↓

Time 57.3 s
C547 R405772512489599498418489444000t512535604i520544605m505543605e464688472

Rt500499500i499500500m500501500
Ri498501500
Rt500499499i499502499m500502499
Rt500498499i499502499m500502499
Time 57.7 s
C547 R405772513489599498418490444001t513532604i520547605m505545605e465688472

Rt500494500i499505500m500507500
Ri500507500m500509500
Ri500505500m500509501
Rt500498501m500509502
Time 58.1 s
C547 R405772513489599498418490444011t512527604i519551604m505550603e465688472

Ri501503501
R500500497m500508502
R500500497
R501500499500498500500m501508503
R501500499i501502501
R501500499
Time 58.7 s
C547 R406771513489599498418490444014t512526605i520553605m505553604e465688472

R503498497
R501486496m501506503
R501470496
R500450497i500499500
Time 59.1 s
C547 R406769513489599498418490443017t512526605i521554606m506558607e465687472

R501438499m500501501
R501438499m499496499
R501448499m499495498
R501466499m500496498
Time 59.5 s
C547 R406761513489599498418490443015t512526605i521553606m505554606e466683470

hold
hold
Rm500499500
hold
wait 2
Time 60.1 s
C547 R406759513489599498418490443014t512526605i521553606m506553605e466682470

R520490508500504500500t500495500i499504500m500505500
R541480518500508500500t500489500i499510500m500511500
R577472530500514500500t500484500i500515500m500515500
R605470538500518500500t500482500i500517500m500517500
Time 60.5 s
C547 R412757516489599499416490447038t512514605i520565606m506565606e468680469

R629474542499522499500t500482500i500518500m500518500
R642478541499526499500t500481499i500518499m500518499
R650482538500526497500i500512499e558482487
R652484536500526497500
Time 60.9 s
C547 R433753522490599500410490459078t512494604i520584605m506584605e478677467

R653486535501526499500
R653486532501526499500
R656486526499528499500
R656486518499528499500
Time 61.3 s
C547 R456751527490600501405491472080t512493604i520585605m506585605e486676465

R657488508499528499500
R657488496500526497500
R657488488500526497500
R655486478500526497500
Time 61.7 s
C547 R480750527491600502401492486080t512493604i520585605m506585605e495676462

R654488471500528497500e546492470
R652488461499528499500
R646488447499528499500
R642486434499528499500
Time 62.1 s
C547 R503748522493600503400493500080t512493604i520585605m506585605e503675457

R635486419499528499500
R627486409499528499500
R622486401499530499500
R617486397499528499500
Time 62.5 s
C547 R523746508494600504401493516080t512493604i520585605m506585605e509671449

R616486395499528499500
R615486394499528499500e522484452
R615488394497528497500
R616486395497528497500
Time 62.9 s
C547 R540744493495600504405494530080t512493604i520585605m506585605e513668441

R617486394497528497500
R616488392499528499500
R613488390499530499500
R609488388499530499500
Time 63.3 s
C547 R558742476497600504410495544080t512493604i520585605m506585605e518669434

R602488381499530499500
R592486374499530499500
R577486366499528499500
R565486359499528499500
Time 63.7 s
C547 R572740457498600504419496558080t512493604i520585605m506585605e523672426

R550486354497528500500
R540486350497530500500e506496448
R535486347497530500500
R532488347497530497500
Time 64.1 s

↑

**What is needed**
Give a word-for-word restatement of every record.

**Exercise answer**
Time 57.3 s
C547 R405772512489599498418489444000t512535604i520544605m505543605e464688472

Rt500499500i499500500m500501500
Ri498501500
Rt500499499i499502499m500502499
Rt500498499i499502499m500502499
Time 57.7 s
C547 R405772513489599498418490444001t513532604i520547605m505545605e465688472

Rt500494500i499505500m500507500
Ri500507500m500509500
Ri500505500m500509501
Rt500498501m500509502
Time 58.1 s
C547 R405772513489599498418490444011t512527604i519551604m505550603e465688472

Ri501503501
R500500497m500508502
R500500497
R501500499500498500500m501508503
R501500499i501502501
R501500499
Time 58.7 s
C547 R406771513489599498418490444014t512526605i520553605m505553604e465688472

R503498497
R501486496m501506503
R501470496
R500450497i500499500
Time 59.1 s
C547 R406769513489599498418490443017t512526605i521554606m506558607e465687472

R501438499m500501501
R501438499m499496499
R501448499m499495498
R501466499m500496498
Time 59.5 s
C547 R406761513489599498418490443015t512526605i521553606m505554606e466683470

hold
hold
Rm500499500
hold
wait 2
Time 60.1 s
C547 R406759513489599498418490443014t512526605i521553606m506553605e466682470

R520490508500504500500t500495500i499504500m500505500
R541480518500508500500t500489500i499510500m500511500
R577472530500514500500t500484500i500515500m500515500
R605470538500518500500t500482500i500517500m500517500
Time 60.5 s
C547 R412757516489599499416490447038t512514605i520565606m506565606e468680469

R629474542499522499500t500482500i500518500m500518500
R642478541499526499500t500481499i500518499m500518499
R650482538500526497500i500512499e558482487
R652484536500526497500
Time 60.9 s
C547 R433753522490599500410490459078t512494604i520584605m506584605e478677467

R653486535501526499500
R653486532501526499500
R656486526499528499500
R656486518499528499500
Time 61.3 s
C547 R456751527490600501405491472080t512493604i520585605m506585605e486676465

R657488508499528499500
R657488496500526497500
R657488488500526497500
R655486478500526497500
Time 61.7 s
C547 R480750527491600502401492486080t512493604i520585605m506585605e495676462

R654488471500528497500e546492470
R652488461499528499500
R646488447499528499500
R642486434499528499500
Time 62.1 s
C547 R503748522493600503400493500080t512493604i520585605m506585605e503675457

R635486419499528499500
R627486409499528499500
R622486401499530499500
R617486397499528499500
Time 62.5 s
C547 R523746508494600504401493516080t512493604i520585605m506585605e509671449

R616486395499528499500
R615486394499528499500e522484452
R615488394497528497500
R616486395497528497500
Time 62.9 s
C547 R540744493495600504405494530080t512493604i520585605m506585605e513668441

R617486394497528497500
R616488392499528499500
R613488390499530499500
R609488388499530499500
Time 63.3 s
C547 R558742476497600504410495544080t512493604i520585605m506585605e518669434

R602488381499530499500
R592486374499530499500
R577486366499528499500
R565486359499528499500
Time 63.7 s
C547 R572740457498600504419496558080t512493604i520585605m506585605e523672426

R550486354497528500500
R540486350497530500500e506496448
R535486347497530500500
R532488347497530497500
Time 64.1 s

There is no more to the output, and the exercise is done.